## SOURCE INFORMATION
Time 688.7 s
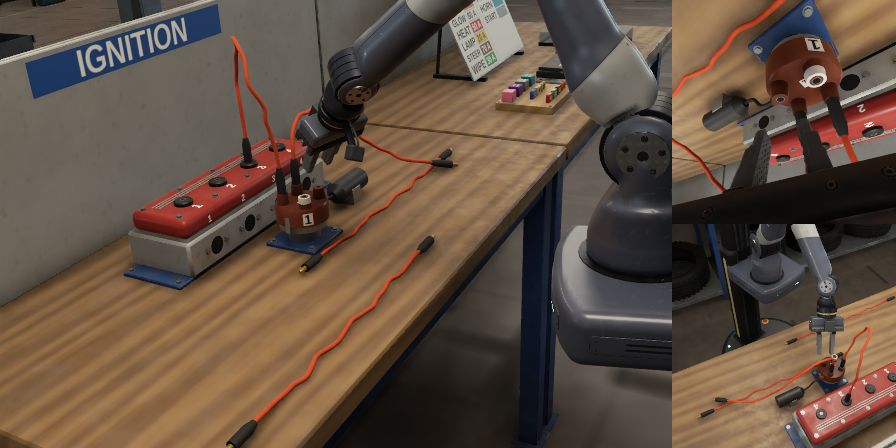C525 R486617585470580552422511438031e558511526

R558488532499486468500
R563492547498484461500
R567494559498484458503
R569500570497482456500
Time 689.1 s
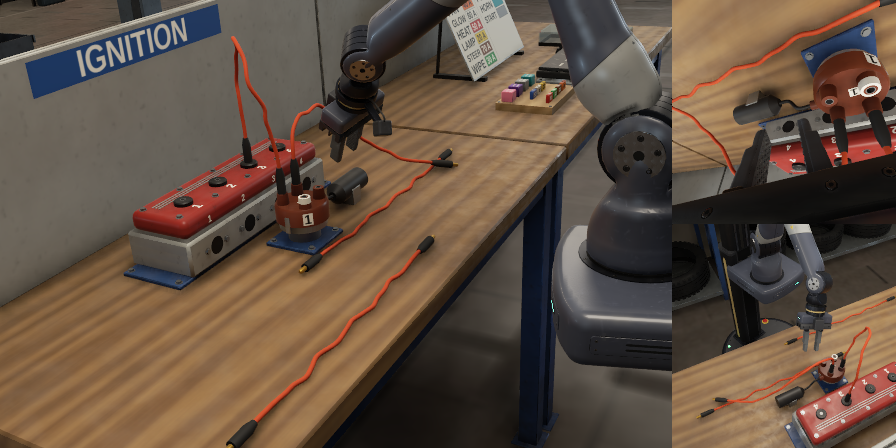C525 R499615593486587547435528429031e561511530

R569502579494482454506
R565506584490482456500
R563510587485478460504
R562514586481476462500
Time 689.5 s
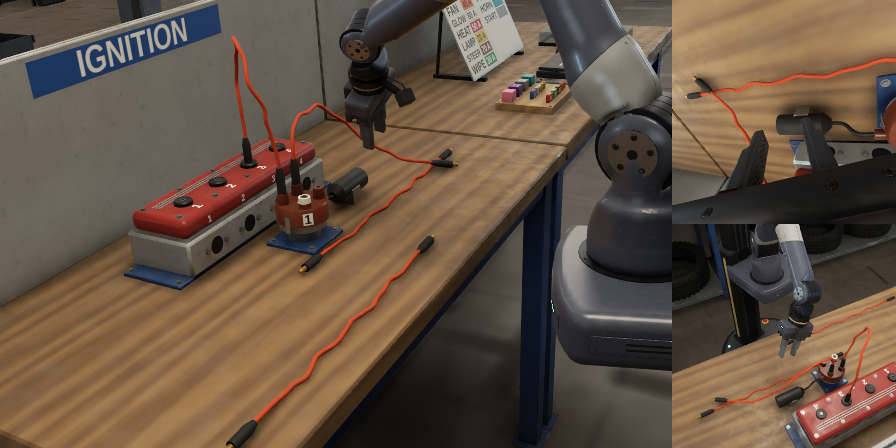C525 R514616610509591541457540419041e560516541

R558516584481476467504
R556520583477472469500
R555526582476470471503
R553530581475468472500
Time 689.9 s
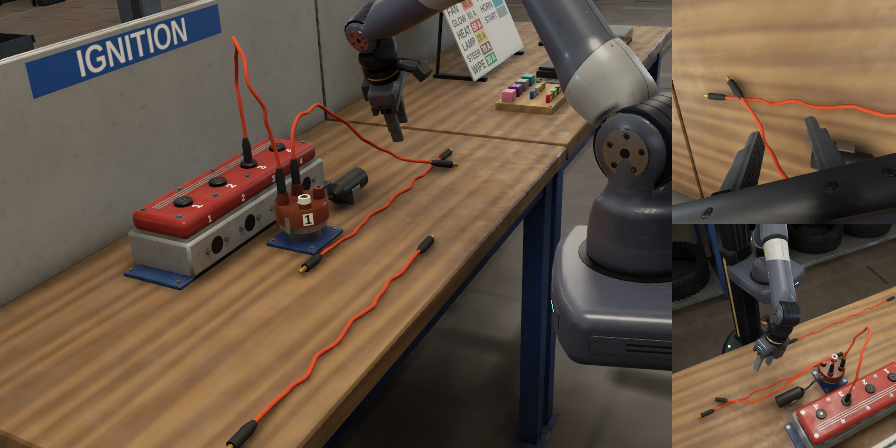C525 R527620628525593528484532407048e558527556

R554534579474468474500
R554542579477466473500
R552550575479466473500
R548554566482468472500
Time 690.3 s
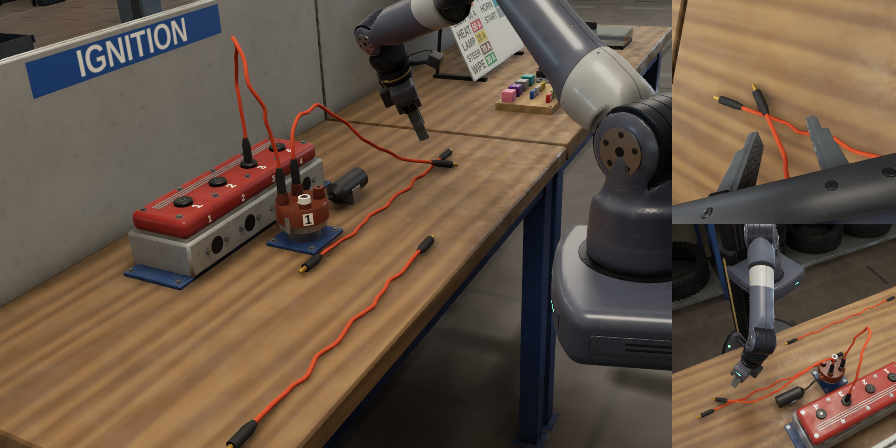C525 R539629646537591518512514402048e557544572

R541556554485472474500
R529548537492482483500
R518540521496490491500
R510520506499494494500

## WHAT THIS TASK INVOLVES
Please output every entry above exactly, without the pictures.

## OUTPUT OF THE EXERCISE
Time 688.7 s
C525 R486617585470580552422511438031e558511526

R558488532499486468500
R563492547498484461500
R567494559498484458503
R569500570497482456500
Time 689.1 s
C525 R499615593486587547435528429031e561511530

R569502579494482454506
R565506584490482456500
R563510587485478460504
R562514586481476462500
Time 689.5 s
C525 R514616610509591541457540419041e560516541

R558516584481476467504
R556520583477472469500
R555526582476470471503
R553530581475468472500
Time 689.9 s
C525 R527620628525593528484532407048e558527556

R554534579474468474500
R554542579477466473500
R552550575479466473500
R548554566482468472500
Time 690.3 s
C525 R539629646537591518512514402048e557544572

R541556554485472474500
R529548537492482483500
R518540521496490491500
R510520506499494494500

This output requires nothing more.